Edgar had a mirthless inner grin that floated somewhere back near her palate. She did not yearn for life upstate. This was the truth of the world, right here, her soul’s own home, herself — she saw herself, the fraidy child who must face the real terror of the streets to cure the linger of destruction inside her. Where else would she do her work but under the brave and crazy wall of Ismael Muñoz?
Then Gracie was out of the van. She was out of the seat belt, out of the van and running down the street. The door hung open. Edgar understood at once. She turned and saw the girl, Esmeralda, half a block ahead of Gracie, running for the Bird. Gracie moved among the cars in her clunky shoes and frump skirt. She followed the girl around a corner where the tour bus sat dead in traffic. The tourists watched the running figures. Edgar could see their heads turn in unison, pinwheels spinning at the windows.
All sounds gathered in the dimming sky.
She thought she understood the tourists. You travel somewhere not for museums and sunsets but for ruins, bombed-out terrain, for the moss-grown memory of torture and war. Emergency vehicles were massing about a block and a half away. She saw workers pry open subway gratings in billows of pale smoke and she said a fast prayer, an act of hope, three years’ indulgence. Then heads and torsos began to emerge, indistinctly, people coming into the air with jaws skewed open in frantic gasps. A short circuit, a subway fire. Through the rearview mirror she spotted tourists getting off the bus and edging along the street, poised to take pictures. And the schoolkids going by, barely interested — they saw tapes of actual killings on TV. But what did she know, an old woman who ate fish on Friday and longed for the Latin mass? She was far less worthy than Sister Grace. Gracie was a soldier, a fighter for human worth. Edgar was basically a junior G-man, protecting a set of laws and prohibitions. She heard the yammer of police cars pulsing in stalled traffic and saw a hundred subway riders come out of the tunnels accompanied by workers in incandescent vests and she watched the tourists snapping pictures and thought of the trip she’d made to Rome many years ago, for study and spiritual renewal, and she’d swayed beneath the great domes and prowled the catacombs and church basements and this is what she thought as the riders came up to the street, how she’d stood in a subterranean chapel in a Capuchin church and could not take her eyes off the skeletons stacked there, wondering about the monks whose flesh had once decorated these metatarsals and femurs and skulls, many skulls heaped in alcoves and catty-corners, and she remembered thinking vindictively that these are the dead who will come out of the earth to lash and cudgel the living, to punish the sins of the living — death, yes, triumphant — but does she really want to believe that, still?

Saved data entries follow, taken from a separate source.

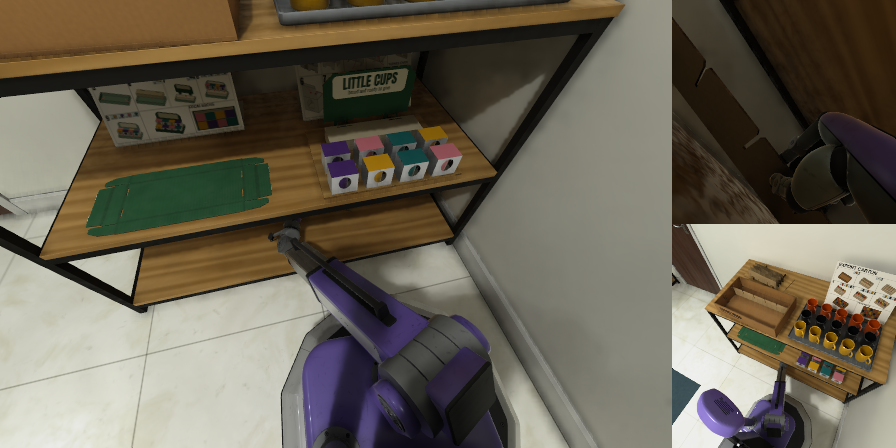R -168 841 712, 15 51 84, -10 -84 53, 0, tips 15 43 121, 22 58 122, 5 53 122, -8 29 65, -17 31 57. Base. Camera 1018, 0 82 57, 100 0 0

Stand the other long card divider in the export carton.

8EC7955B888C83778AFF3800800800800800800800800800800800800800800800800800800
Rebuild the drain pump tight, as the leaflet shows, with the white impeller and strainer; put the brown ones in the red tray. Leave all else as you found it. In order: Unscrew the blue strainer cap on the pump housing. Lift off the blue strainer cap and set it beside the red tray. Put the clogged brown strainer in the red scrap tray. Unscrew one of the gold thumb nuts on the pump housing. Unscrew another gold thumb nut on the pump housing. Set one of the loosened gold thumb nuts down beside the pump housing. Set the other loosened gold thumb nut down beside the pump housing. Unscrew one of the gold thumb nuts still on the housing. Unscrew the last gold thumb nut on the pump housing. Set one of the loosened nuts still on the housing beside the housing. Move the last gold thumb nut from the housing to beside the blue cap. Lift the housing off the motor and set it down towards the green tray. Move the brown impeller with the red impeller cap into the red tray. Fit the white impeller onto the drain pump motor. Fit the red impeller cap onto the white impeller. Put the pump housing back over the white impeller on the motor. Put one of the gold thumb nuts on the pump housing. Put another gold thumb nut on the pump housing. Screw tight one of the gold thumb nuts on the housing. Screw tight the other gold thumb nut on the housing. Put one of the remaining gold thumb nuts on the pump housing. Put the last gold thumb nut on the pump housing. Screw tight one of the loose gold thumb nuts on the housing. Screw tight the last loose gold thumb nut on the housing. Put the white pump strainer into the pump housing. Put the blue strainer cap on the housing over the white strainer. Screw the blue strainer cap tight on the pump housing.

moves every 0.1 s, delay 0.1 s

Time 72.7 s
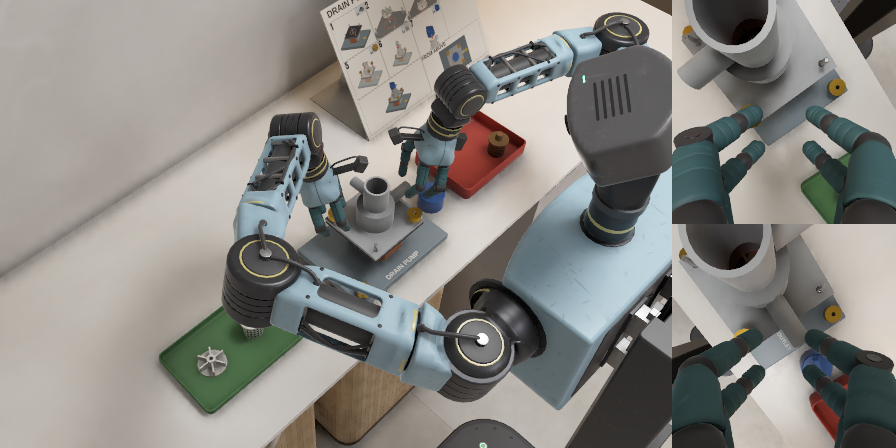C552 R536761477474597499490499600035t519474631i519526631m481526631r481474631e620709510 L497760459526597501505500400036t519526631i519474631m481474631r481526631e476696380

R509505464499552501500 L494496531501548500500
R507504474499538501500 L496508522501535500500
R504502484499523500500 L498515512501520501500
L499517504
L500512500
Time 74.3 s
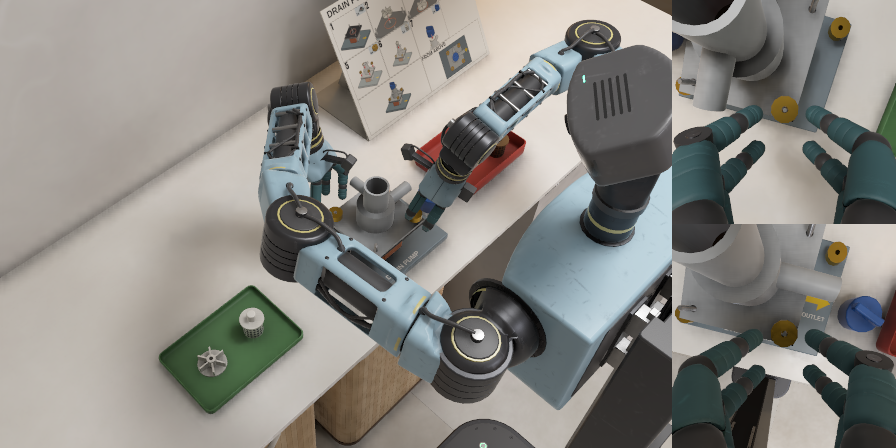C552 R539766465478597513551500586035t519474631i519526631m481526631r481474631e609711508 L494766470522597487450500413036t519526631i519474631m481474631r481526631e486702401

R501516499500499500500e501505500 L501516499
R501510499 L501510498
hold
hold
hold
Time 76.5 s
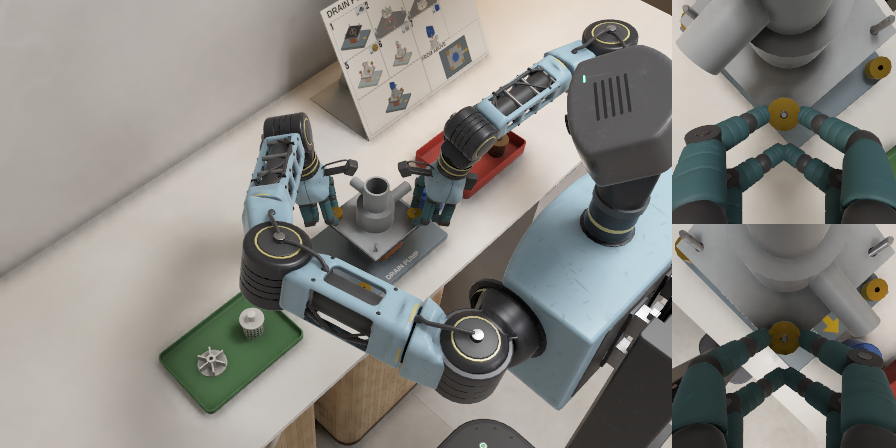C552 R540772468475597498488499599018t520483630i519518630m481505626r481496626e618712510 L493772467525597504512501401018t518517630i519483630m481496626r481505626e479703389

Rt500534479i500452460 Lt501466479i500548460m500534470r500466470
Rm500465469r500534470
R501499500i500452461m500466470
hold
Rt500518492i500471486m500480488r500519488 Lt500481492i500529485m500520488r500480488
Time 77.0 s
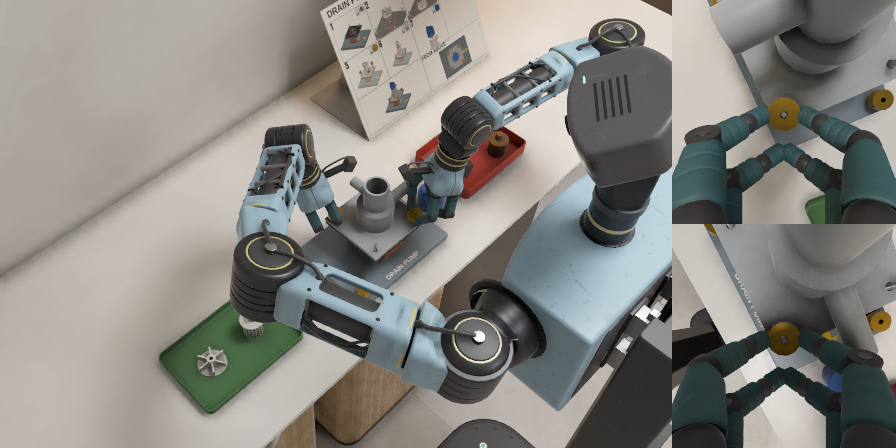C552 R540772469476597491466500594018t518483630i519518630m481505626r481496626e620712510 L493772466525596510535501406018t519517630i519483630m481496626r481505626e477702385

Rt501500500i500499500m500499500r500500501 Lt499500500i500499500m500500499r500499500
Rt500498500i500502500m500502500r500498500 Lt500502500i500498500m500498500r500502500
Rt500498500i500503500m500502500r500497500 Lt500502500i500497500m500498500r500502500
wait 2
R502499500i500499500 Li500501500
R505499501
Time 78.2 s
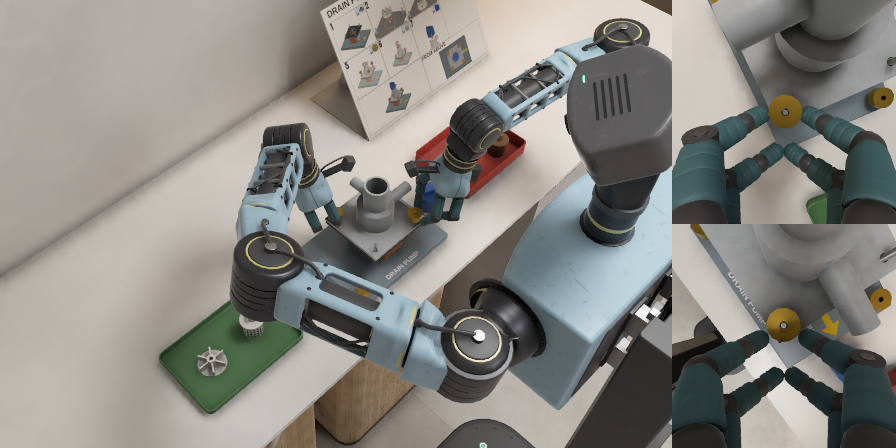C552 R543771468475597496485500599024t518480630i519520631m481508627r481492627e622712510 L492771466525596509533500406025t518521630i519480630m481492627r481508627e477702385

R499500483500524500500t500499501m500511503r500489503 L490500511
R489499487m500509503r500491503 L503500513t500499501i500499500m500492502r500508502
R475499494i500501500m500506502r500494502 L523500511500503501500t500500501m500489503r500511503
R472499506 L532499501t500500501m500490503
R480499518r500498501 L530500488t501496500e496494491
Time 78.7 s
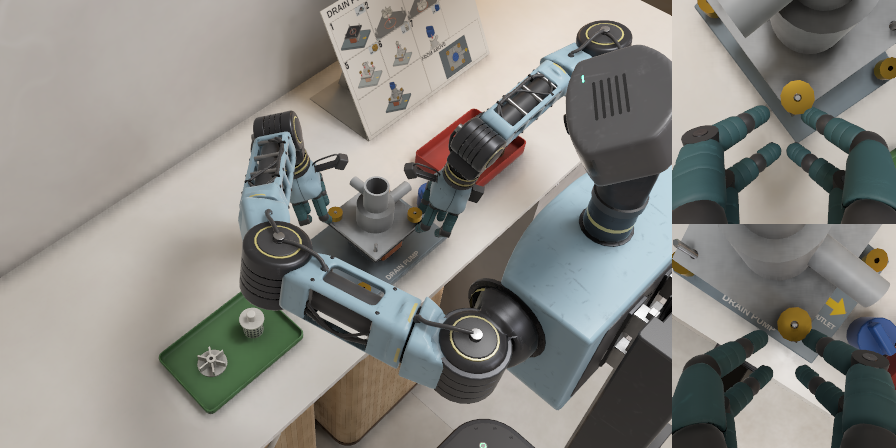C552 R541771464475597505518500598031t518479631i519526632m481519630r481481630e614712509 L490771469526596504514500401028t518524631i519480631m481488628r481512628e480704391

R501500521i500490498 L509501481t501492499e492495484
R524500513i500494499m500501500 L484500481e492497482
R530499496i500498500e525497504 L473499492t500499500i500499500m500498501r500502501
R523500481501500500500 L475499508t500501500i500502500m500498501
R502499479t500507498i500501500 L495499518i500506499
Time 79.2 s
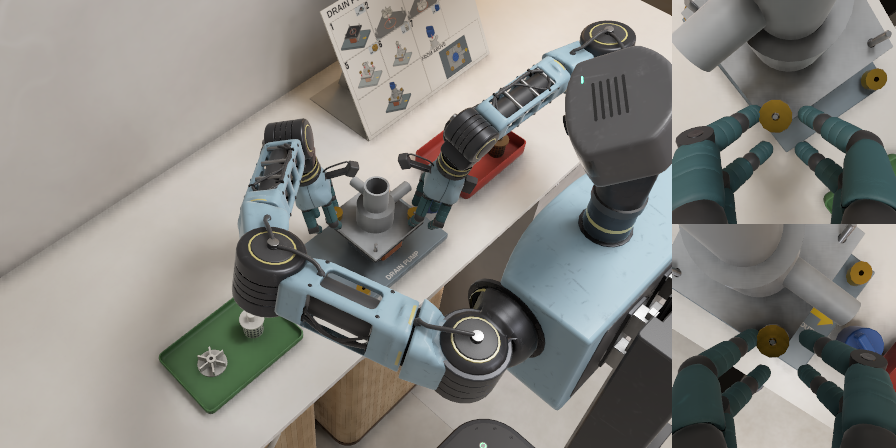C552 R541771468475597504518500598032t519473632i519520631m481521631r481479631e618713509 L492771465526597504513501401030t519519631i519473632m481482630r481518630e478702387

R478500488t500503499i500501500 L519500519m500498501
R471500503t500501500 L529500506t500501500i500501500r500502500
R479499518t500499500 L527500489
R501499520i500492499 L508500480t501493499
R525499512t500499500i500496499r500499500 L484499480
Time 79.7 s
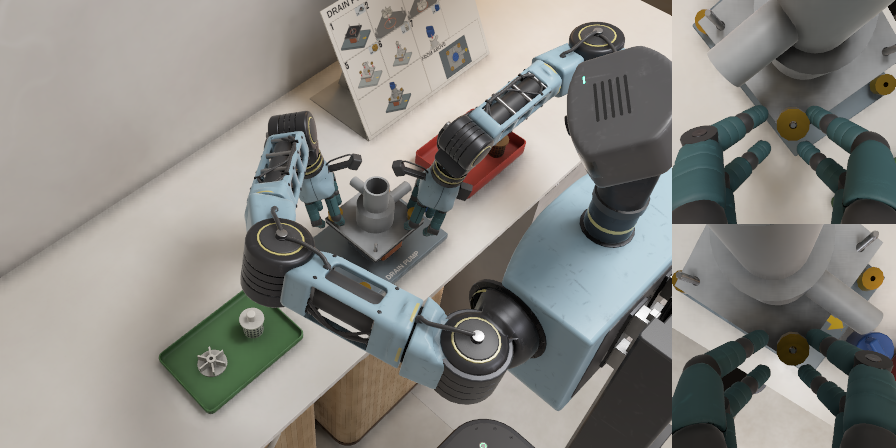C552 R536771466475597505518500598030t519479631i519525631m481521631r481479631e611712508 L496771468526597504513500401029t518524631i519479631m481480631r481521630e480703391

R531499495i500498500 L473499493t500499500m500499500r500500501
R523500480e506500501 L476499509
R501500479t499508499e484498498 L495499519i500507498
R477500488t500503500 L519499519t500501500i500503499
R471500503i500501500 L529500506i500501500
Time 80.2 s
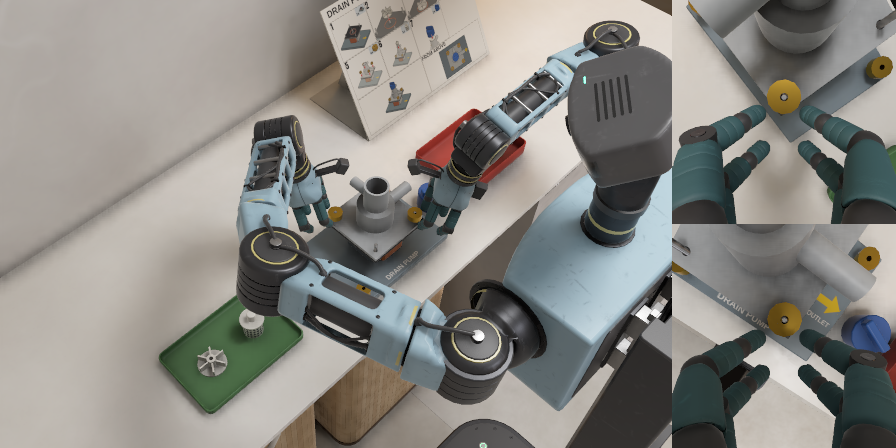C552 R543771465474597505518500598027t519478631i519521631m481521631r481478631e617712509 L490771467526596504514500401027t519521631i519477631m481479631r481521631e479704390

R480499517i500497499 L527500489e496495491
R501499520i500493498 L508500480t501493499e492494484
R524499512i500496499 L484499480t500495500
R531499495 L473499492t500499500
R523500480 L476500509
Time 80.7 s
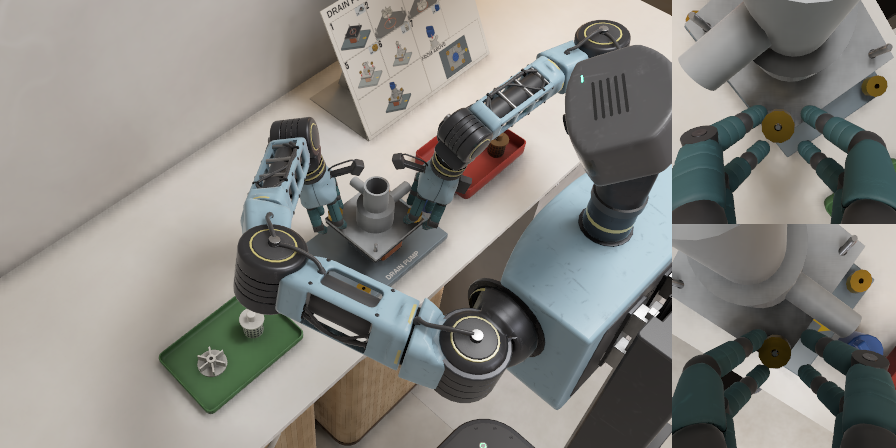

Gracie edged into the driver’s seat, unhappy and flushed.
“Nearly caught her. We ran into the thickest part of the lots and then I was distracted, damn scared actually, because bats, I couldn’t believe it, actual bats — like the only flying mammals on earth?” She made ironic wing motions with her fingers. “They came swirling up out of a crater filled with medical waste. Bandages smeared with body fluids.”
“I don’t want to hear it,” Edgar said.
“I saw, like, enough used syringes to satisfy the death wish of entire cities. Dead white mice by the hundreds with stiff flat bodies. You could flip them like baseball cards.”
Edgar stretched her fingers inside the milky gloves.
“And Esmeralda somewhere in those shrubs and junked cars. I’ll bet anything she’s living in a car,” Gracie said. “What happened here? Subway fire, looks like.”
“Yes.”
“Any dead?”
“I don’t think so.”
“I wish I’d caught her.”
“She’ll be all right,” Edgar said.
“She won’t be all right.”
“She can take care of herself. She knows the landscape. She’s smart.”
“Sooner or later,” Gracie said.
“She’s safe. She’s smart. She’ll be all right.”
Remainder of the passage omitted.